The ceremony was presided over by Colorado Supreme Court Chief Justice Brian D. Boatright. Unlike past such events, the participants were not gathered together in person. Since last April, all board meetings have taken place remotely because of the coronavirus pandemic.

Chavez, Rennison and Spiegel in November were elected to six-year terms. The board sees its Republican majority flip to Democratic (5-4) for the first time since 1980.

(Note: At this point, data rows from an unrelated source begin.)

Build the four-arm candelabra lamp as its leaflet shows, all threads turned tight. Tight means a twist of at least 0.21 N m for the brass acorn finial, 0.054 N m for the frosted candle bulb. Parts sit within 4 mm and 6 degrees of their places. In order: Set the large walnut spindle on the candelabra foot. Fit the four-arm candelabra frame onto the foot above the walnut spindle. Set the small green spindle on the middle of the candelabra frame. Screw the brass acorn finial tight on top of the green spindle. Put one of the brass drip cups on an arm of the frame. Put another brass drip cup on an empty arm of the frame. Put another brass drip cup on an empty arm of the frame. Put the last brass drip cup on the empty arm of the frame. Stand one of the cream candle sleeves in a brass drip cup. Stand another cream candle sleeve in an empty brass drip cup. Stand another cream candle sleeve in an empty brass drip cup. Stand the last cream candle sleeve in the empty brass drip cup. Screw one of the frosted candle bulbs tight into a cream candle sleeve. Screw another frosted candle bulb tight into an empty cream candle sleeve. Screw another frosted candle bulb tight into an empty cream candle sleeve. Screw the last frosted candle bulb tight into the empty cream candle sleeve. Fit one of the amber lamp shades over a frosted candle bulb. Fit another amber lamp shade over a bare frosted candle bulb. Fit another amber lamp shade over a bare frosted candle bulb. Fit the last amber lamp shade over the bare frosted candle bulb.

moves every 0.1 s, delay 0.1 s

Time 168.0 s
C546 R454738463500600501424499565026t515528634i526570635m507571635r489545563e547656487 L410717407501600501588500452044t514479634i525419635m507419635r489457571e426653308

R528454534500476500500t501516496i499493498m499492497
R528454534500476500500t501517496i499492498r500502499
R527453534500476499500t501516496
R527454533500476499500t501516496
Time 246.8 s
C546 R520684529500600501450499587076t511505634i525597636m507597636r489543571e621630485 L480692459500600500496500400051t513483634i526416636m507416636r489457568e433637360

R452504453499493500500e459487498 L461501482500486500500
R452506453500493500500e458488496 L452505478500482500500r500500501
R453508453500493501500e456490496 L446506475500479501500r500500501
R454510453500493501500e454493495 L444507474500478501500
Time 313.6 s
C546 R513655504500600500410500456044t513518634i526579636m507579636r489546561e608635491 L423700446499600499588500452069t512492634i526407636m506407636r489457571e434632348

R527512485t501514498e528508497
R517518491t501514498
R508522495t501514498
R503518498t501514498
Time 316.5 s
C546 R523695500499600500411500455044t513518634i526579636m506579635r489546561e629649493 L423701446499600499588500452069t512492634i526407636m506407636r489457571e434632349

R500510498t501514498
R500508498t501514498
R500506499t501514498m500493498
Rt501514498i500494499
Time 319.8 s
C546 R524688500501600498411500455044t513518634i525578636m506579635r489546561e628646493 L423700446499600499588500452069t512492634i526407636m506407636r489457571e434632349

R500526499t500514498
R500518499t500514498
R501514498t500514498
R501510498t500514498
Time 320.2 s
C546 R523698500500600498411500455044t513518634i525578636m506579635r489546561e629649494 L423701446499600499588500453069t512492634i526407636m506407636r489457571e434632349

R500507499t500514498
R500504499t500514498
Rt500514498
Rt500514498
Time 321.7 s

Read more about Thursday’s swearing in ceremony and the new board members on CU Connections.

In other board news

  • O’Rourke noted that spring enrollment is currently down about 450 students versus the spring term a year ago, but that the campus is still enrolling students. Fall enrollment, meanwhile, is looking strong in terms of the number of applications coming in. 
  • Asked about further furloughs, O’Rourke stated that the CU Boulder campus hopes not to include ongoing furloughs in planning for the 2021-22 academic year. 
  • Asked for an update on DiStefano, O’Rourke said, “He was feeling poorly over the weekend but is feeling much better.” 
  • At a special board meeting on Wednesday, Jan. 7, the board named Agnessa Vartanova associate vice president of Internal Audit. She will report directly to the CU Board of Regents and the Regents Audit Committee. The Department of Internal Audit helps the university accomplish its objectives by bringing a systematic, disciplined approach to the evaluation and improvement of university processes related to university-wide risk management, control and governance.